In a speech Nov. 5 before a humanities conference in St. Petersburg, Fla., Leach complained about “the increasingly surreal world of Washington politics and the fiscal decisions that affect all elements of the federal government.”

“What is so troubling is that differences in judgment that are worthy of respect are exacerbated by partisanship that undercuts the capacity of governing bodies even to make decisions,” he said.

Federally subsidized cultural agencies and organizations are no strangers to controversy.  Last March,  House Republicans sought to cut funding for National Public Radio after conservative activist James O'Keefe released secretly taped videos of an NPR fund-raising executive making derogatory comments about Tea Party supporters to members of a fictitious Muslim group.

NEH and its sister organization, the National Endowment for the Arts, have also weathered major threats to funding dating back to the culture war of the mid-1990s. That’s when conservative Republicans and family-values groups voiced outrage over a traveling exhibit funded by the NEA of the homoerotic and sacrilegious works of the artist-photographer Robert Mapplethorpe. Both agencies suffered major budget cuts back then that hobbled their operations for years.
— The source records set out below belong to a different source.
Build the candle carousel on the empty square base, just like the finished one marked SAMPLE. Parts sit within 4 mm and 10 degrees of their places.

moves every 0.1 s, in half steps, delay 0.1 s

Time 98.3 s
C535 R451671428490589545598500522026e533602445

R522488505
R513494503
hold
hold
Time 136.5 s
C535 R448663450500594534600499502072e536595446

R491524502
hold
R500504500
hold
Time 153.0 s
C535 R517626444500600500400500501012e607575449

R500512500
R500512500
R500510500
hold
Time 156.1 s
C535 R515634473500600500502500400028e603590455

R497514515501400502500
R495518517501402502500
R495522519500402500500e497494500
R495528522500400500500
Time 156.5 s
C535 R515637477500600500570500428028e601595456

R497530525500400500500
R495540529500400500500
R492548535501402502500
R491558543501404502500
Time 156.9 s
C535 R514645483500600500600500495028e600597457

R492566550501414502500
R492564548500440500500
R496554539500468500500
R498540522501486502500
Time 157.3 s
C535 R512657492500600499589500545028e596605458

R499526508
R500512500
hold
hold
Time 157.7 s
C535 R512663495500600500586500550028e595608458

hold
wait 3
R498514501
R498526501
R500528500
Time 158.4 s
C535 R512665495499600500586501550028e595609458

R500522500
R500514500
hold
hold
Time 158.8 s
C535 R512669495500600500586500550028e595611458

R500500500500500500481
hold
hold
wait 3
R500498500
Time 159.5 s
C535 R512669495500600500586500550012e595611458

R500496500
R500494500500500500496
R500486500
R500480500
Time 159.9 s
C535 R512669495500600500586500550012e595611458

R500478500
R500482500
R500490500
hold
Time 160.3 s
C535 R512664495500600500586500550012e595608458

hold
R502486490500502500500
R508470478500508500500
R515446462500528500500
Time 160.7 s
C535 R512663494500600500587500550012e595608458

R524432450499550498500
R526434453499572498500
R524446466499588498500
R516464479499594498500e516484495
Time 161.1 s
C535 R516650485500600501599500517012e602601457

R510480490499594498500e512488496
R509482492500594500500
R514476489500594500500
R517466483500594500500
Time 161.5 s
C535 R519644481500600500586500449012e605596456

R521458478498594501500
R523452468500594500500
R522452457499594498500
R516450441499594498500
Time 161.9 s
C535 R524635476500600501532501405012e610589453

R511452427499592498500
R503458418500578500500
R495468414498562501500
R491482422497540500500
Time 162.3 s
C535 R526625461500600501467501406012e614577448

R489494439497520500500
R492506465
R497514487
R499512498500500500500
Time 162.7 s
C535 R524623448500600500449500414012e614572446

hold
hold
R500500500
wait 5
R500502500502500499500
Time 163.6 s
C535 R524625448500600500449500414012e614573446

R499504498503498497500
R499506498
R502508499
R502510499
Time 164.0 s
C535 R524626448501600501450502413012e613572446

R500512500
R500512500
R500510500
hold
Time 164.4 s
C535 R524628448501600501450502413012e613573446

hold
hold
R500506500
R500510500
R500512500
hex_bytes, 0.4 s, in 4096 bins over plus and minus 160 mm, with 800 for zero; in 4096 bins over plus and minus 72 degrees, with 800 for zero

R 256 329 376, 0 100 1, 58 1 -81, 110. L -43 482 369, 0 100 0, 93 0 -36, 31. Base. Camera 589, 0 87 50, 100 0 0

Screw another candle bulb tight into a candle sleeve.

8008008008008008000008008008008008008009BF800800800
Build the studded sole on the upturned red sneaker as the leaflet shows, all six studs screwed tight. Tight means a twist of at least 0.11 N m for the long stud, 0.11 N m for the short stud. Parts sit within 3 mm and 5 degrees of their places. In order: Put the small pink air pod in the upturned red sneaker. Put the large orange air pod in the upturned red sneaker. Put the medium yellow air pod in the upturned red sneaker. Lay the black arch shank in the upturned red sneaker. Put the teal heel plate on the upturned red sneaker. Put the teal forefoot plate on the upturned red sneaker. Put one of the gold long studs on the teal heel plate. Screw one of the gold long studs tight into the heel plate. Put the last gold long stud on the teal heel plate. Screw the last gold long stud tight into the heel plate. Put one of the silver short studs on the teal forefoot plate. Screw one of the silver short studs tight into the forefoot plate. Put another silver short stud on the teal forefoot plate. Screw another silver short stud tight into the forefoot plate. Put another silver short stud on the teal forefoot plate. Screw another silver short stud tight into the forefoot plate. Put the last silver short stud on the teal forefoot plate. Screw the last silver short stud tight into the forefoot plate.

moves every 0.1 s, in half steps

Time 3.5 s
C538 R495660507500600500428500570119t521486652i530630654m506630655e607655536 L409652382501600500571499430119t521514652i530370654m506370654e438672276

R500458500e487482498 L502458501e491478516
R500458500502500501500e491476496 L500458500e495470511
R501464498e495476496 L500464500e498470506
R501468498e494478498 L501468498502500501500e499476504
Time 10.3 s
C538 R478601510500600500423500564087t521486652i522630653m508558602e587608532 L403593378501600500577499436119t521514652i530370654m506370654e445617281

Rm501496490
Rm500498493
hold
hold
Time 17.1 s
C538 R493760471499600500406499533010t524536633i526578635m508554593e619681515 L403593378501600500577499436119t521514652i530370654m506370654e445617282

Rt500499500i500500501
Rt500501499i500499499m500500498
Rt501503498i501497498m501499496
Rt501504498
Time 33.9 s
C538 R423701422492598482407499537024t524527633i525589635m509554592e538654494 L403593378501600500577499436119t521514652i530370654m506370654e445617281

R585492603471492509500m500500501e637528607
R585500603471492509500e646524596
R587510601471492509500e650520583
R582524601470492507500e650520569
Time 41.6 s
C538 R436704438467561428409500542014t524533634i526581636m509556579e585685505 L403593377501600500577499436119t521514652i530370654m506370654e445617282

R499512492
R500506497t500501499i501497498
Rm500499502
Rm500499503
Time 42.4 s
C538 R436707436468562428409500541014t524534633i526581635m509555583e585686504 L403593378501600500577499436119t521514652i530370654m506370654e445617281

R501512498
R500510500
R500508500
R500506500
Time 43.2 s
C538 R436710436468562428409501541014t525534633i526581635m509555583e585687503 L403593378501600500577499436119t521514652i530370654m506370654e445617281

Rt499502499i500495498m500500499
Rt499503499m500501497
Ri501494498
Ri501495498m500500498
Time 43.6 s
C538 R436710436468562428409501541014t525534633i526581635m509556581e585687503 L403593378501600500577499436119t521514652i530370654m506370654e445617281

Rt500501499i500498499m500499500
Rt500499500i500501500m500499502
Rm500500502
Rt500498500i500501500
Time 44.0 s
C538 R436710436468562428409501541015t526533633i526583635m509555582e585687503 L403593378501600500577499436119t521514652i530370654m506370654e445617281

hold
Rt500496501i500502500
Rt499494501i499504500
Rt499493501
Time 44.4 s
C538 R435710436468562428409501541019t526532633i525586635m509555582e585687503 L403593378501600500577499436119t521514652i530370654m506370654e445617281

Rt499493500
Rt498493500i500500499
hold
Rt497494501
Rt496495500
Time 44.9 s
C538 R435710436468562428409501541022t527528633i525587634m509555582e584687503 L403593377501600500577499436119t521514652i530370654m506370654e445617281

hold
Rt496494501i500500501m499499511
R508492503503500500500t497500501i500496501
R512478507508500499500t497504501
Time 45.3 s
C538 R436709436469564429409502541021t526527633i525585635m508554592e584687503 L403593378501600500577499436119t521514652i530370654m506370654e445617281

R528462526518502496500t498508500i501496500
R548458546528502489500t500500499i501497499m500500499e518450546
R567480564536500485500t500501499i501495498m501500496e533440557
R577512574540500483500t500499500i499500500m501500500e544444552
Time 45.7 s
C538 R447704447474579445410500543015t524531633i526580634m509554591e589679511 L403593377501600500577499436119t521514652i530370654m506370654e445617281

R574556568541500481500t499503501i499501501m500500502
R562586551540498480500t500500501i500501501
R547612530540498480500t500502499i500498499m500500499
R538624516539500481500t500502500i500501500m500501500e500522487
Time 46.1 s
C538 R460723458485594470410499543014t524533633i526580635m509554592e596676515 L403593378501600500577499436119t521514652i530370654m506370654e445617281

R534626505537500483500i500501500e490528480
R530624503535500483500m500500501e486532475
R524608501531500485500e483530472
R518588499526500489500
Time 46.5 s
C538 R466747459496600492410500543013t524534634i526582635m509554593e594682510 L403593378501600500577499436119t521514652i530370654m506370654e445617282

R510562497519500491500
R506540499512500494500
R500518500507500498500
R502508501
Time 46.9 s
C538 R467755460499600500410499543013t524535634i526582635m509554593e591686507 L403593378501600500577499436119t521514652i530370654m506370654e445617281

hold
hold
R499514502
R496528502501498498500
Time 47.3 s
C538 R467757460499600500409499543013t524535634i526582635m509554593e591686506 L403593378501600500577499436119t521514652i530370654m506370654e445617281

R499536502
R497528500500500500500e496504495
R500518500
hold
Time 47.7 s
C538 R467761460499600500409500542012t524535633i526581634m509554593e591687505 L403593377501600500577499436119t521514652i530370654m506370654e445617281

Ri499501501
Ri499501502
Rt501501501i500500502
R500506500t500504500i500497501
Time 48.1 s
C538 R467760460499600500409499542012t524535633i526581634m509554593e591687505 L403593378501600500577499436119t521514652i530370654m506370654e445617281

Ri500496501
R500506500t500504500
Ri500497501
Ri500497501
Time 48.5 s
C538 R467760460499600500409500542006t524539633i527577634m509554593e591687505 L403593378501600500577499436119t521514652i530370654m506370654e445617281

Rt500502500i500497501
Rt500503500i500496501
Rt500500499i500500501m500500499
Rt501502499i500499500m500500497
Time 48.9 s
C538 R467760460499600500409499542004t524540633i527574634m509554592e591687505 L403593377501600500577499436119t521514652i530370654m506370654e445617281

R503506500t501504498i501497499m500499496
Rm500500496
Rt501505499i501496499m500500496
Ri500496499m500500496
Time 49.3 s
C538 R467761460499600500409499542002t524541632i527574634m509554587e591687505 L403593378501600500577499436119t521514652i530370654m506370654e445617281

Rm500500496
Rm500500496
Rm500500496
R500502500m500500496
With 165 employees and an annual operating budget of $154.7 million  – or 1/25,000th of the entire federal budget –  NEH officials boast that their agency does “the most with less.” The 46-year old NEH hands  out hundreds of grants and subsidies each year. Over the past decades it has supported the publication of more than 7,000 books, 16 of which have won Pulitzer Prizes. The endowment also has  helped bankroll documentaries, including Ken Burns’ highly acclaimed civil war and prohibition era series.

 “Thoughtful democratic governance requires, above all, that citizens understand the big picture: our own history and values and the history and values of other societies,” Leach says.

 Sen. Patrick Leahy, D-Vt., a major champion of the NEH and NEA, complained last week of “anti-intellectual” budget attacks on the two agencies.

“It’s more cultural than budgetary,” the senator said in an interview with The Fiscal Times. “For a lot of people, it’s almost an anti-intellectual thing. It’s the attitude that ‘We’re too good for this, we don’t need all this kind of thing.’ It’s really silly, because virtually every other country would be glad to support their humanities.”

Romney framed  his call for slashing spending for federal cultural agencies strictly on budget terms, saying that while there are many worthwhile government activities,  “The test should be this: ‘Is this program so critical that it is worth borrowing money to pay for it?’”

Leach acknowledged during an interview in his office last week that Romney’s argument “was more effective than I would have hoped  because he was deft in the way he phrased his concerns.”

“I think it’s valid to say that once you look at programs from the perspective of, do I want to borrow from China to pay for such and such, that’s a very deft framework,” he sais. “At the same time, obviously as the head of an institution targeted for elimination, I differ with his conclusion.”

Leach said the NEH is struggling to hang on to last year’s budget level, and things could turn much bleaker if  there are deep cuts in domestic spending in the coming years. “We’re really at a level of spending that is very close to the edge of sustainability in some areas,” Leach added. “I think it’s important to recognize that  . . . just as you need an infrastructure of roads and bridges, you need an infrastructure of ideas.”